A Europa pode querer consolar-se pensando que todos os países serão afectados pelo aumento do custo da energia, mas isso seria um cálculo muito mau... A Europa é, em primeiro lugar, uma das regiões com maior dependência energética: a Europa importa 80% do seu gás, contra 40% para a China. Além disso, através da admissão de analistas atlânticos, a China beneficia de contratos de fornecimento de longo prazo muito mais vantajosos do que os da Europa:

"Os contratos de longo prazo têm protegido os consumidores chineses desta subida súbita dos preços. Ao contrário da Europa, onde os compradores operam principalmente em mercados de gás liberalizados, com preços determinados nos mercados à vista e futuros, a maioria dos grandes consumidores na China usam contratos de longo prazo (80% dos contratos de fornecimento de gás chineses em 2018) e os preços do gás ainda estão amplamente regulados. Assim, se a elevada volatilidade do preço do gás afectou directamente as contas das famílias em França, o consumidor final na China foi relativamente poupado." (p. 28)

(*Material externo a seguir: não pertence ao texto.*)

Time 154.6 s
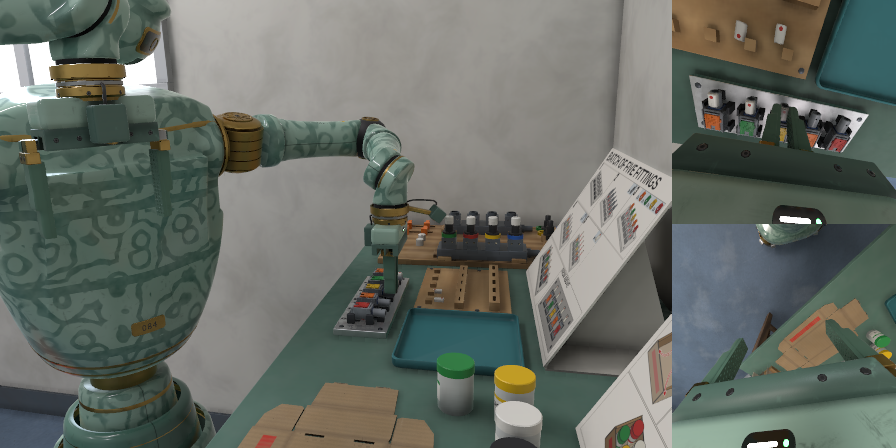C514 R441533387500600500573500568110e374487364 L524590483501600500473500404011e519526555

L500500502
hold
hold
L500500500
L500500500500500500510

No dia 7 de Maio, o Diário do Povo assinalou num artigo intitulado "Washington colhe os benefícios e a Europa tem as consequências amargas", que "desde o início do conflito, o preço das acções dos gigantes americanos de armas disparou" quando a Europa sofre em contraste com "uma crise de refugiados sem precedentes" e vê a "inflacção" impulsionada "para um novo pico"...

Enquanto o Ocidente, perante a fase terminal do seu colapso, sofre de uma recessão económica combinada com a inflacção histórica (estagnação), a China tem um registo muito diferente: crescimento económico confortável combinado com uma inflacção muito moderada.

No 1º trimestre de 2022, a economia chinesa registou um crescimento do PIB de 4,8% em termos homólogos (a sua produção industrial aumentou 6,5%) e este para uma inflacção dos preços no consumidor de 1,1% durante o mesmo período...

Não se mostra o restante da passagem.